$\lim\limits_{n \rightarrow \infty}\left\{\frac{1}{n}+\frac{1}{n+1}+\frac{1}{n+2}+...+\frac{1}{3 n}\right\}=$

log 3

Let

$S =\lim\limits_{n \rightarrow \infty}\left\{\frac{1}{n}+\frac{1}{n+1}+\frac{1}{n+2}+...+\frac{1}{n+2 n}\right\}$

$\Rightarrow =\lim\limits_{n \rightarrow \infty}\left\{\sum\limits_{r=0}^{2 n} \frac{1}{n+r}\right\}$

$\Rightarrow S =\lim\limits_{n \rightarrow \infty}\left\{\frac{1}{n} \sum\limits_{r=0}^{2 n} \frac{n}{n+r}\right\}=\lim\limits_{n \rightarrow \infty}\left\{\frac{1}{n} \sum\limits_{r=0}^{2 n} \frac{1}{1+(r / n)}\right\}$

Now, 

Lower limit = $\lim\limits_{n \rightarrow \infty} \frac{r}{n}$

$=\lim\limits_{n \rightarrow \infty} \frac{0}{n}=0$           [∵ r = 0 for the first term]
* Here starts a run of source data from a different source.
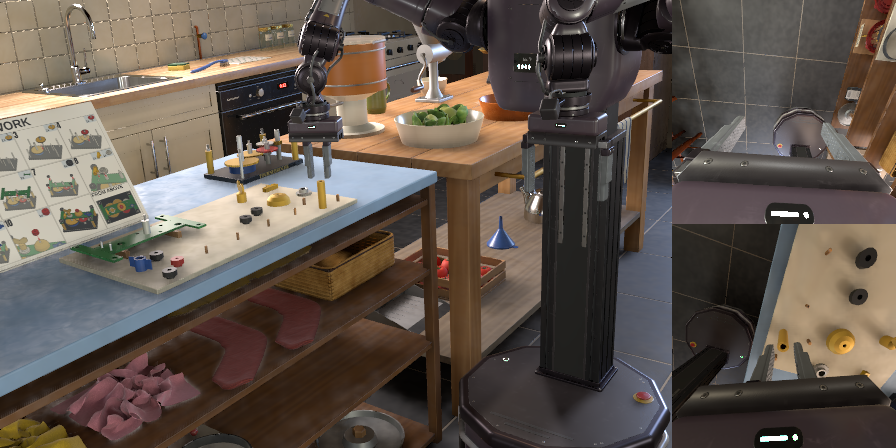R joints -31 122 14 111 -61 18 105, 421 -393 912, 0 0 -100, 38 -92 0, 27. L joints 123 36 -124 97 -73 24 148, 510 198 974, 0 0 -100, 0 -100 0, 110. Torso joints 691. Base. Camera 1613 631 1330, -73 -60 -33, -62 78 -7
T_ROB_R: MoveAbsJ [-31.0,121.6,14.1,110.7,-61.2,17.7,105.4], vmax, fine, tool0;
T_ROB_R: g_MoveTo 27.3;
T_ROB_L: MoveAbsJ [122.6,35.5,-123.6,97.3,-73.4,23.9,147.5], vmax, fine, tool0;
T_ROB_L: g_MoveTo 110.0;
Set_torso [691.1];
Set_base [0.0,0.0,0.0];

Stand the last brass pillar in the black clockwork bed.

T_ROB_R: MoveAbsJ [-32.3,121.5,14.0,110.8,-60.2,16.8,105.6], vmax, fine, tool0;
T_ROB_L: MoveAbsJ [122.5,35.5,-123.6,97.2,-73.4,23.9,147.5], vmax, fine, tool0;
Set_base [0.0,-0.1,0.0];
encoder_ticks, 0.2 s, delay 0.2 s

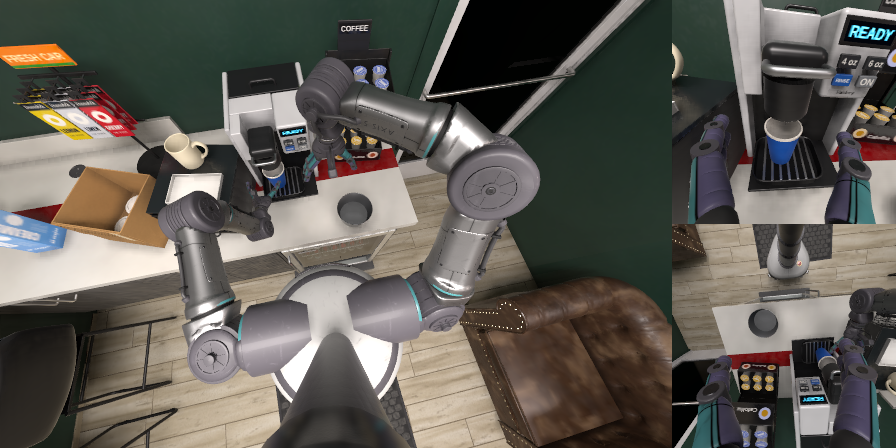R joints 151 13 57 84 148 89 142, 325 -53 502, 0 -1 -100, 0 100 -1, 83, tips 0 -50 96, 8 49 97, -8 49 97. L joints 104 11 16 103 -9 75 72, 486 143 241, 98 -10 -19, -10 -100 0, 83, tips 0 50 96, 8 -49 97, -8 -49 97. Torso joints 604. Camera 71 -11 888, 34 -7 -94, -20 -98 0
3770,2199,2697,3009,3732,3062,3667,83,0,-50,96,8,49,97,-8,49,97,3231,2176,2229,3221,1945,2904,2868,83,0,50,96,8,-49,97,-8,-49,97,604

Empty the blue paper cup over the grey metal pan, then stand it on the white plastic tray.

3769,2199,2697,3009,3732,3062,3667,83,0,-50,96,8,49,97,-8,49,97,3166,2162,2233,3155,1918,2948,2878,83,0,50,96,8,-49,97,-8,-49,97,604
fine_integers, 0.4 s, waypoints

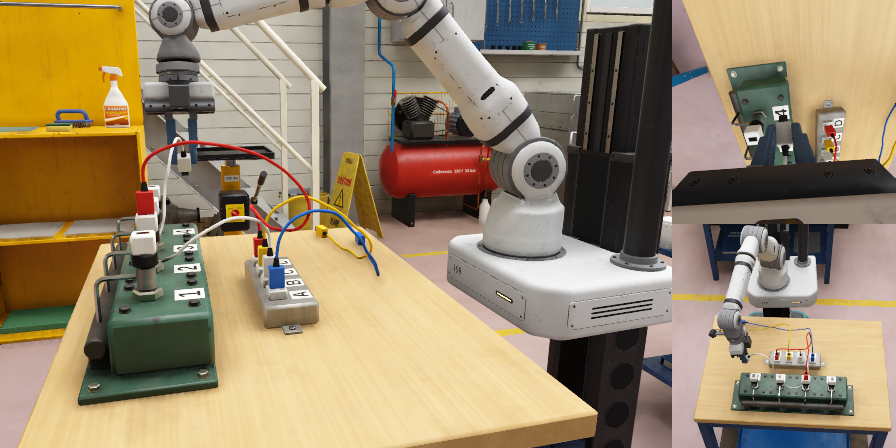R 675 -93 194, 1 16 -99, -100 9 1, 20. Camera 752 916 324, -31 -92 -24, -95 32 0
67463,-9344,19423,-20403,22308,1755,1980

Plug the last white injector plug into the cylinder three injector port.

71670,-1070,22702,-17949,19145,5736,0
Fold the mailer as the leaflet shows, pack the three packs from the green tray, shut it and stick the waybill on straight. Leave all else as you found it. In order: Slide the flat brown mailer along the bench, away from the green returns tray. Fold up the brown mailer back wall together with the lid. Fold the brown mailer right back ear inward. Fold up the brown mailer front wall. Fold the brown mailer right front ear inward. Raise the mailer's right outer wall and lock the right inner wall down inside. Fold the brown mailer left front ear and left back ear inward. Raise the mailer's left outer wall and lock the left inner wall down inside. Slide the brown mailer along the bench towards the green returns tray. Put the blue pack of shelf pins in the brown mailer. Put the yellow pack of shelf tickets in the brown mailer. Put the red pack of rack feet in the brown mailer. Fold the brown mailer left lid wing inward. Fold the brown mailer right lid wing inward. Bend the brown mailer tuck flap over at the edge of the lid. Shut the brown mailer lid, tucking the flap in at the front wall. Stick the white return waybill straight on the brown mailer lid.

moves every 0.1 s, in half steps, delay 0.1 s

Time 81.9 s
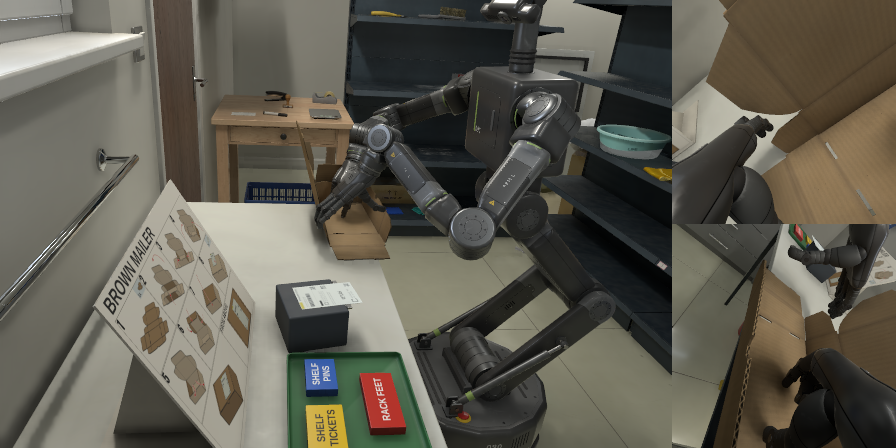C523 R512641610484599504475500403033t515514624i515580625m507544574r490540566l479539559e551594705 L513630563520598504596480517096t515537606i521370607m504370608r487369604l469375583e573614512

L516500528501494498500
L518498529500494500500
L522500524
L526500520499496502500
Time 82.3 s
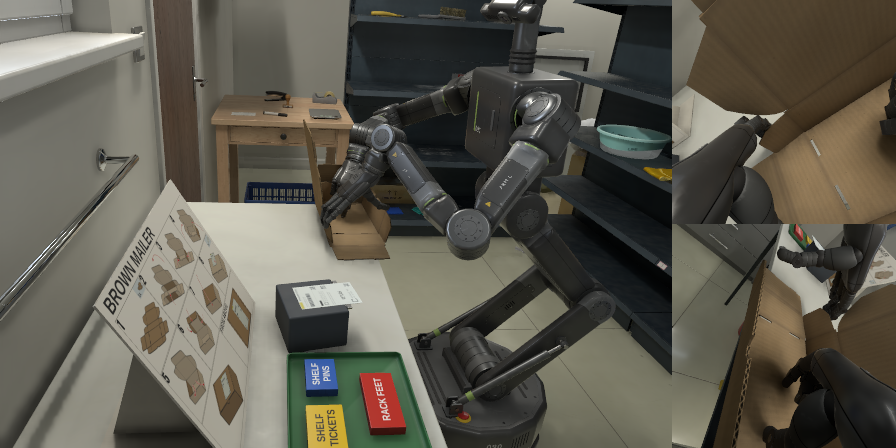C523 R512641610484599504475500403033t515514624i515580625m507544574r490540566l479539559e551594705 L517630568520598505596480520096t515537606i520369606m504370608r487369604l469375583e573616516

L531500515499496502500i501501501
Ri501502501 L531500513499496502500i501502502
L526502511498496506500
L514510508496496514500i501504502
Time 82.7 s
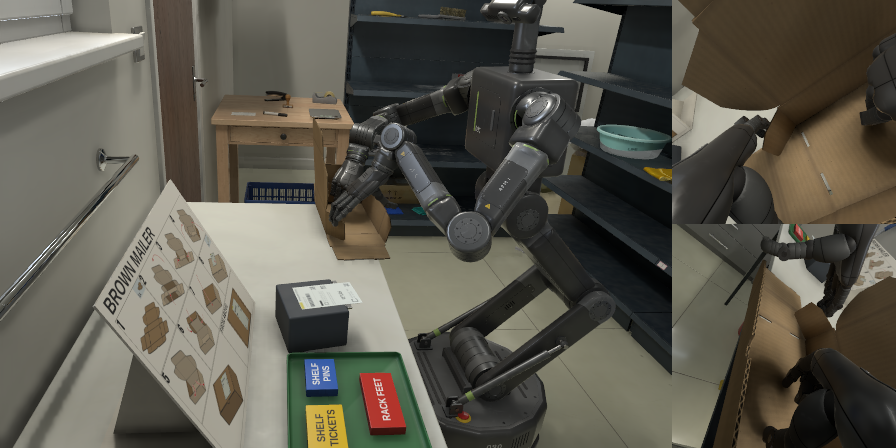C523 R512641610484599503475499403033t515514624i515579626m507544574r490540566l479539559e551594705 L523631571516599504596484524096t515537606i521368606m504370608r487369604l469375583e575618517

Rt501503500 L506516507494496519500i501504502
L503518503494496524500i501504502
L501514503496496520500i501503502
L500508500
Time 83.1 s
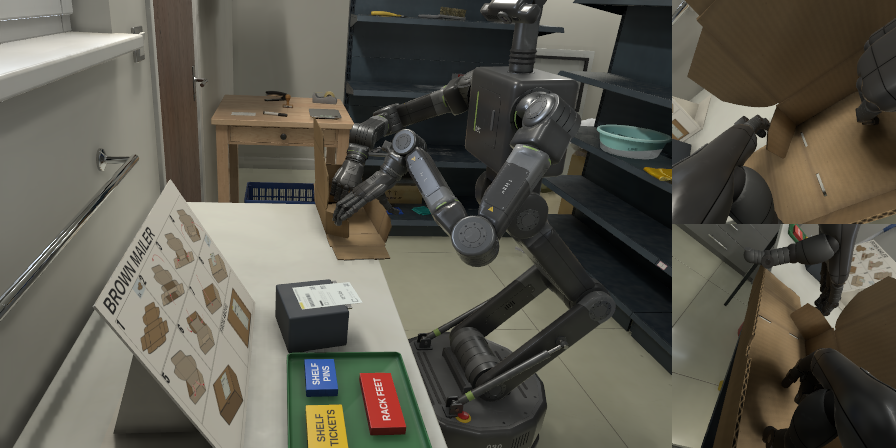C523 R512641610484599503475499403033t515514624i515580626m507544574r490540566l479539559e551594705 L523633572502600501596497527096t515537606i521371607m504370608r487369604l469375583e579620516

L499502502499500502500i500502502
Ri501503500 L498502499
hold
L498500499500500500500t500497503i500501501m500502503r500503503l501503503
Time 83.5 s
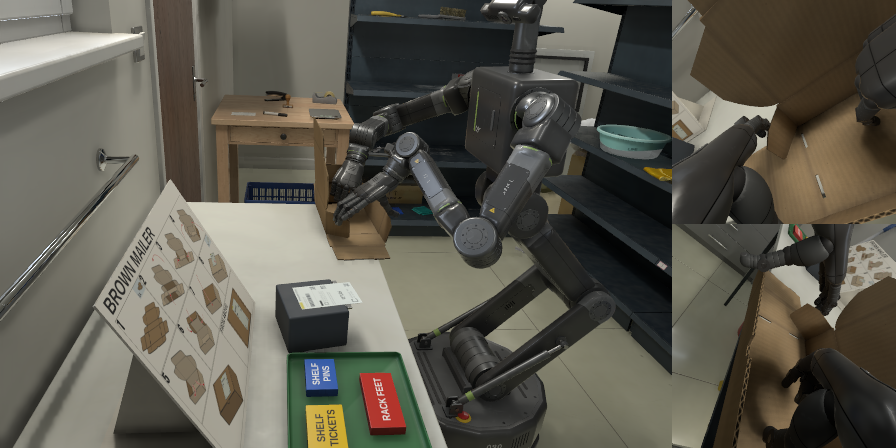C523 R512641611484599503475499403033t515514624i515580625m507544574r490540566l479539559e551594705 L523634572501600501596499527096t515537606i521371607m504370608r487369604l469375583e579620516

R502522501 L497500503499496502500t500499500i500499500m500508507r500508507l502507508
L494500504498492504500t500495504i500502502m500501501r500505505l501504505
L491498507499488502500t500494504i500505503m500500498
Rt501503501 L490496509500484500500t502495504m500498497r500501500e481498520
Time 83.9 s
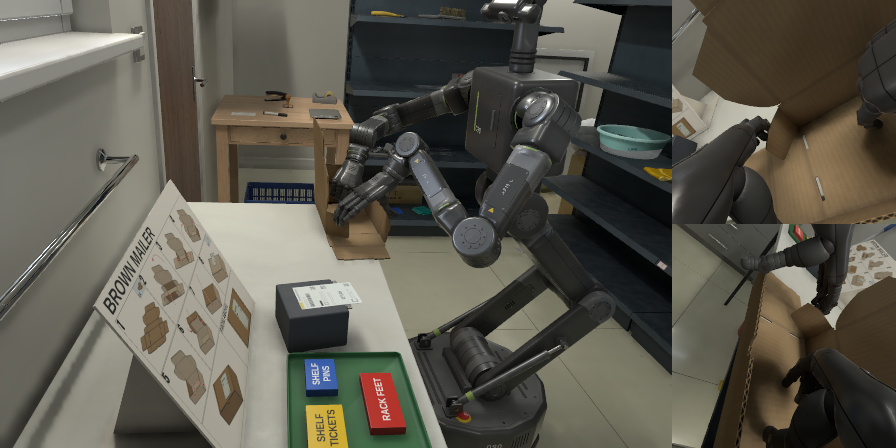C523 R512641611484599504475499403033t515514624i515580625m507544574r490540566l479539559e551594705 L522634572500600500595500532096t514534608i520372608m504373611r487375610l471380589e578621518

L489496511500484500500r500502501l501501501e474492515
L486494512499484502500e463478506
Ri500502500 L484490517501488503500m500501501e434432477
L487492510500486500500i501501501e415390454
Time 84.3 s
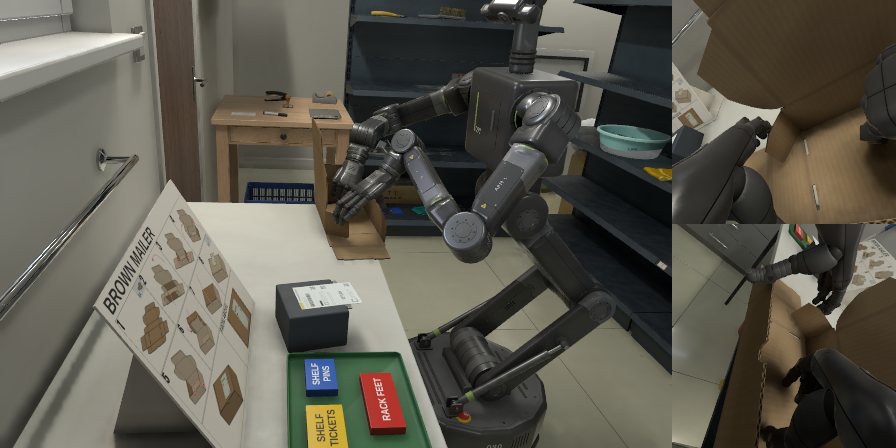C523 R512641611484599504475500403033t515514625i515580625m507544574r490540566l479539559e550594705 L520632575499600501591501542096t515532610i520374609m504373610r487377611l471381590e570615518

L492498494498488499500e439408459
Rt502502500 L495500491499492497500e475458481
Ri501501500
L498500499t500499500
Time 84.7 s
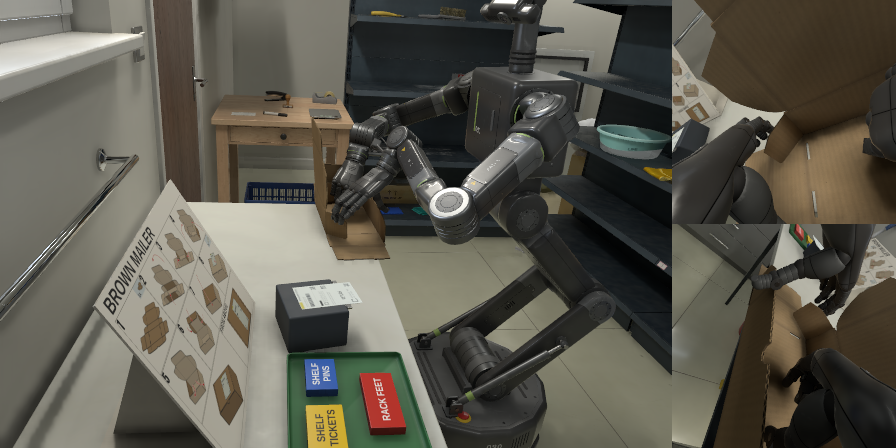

Upper Limit = $\lim\limits_{n \rightarrow 0} \frac{r}{n}$

$=\lim\limits_{n \rightarrow \infty} \frac{2 n}{n}=2$       [∵ r = 2n for the last term]

∴  $S=\lim\limits_{n \rightarrow \infty}\left\{\frac{1}{n} \sum\limits_{r=0}^{2 n} \frac{1}{1+(r / n)}\right\}$

$\Rightarrow S=\int\limits_0^2 \frac{1}{1+x} d x=[\log (1+x)]_0^2=\log 3-\log 1=\log 3$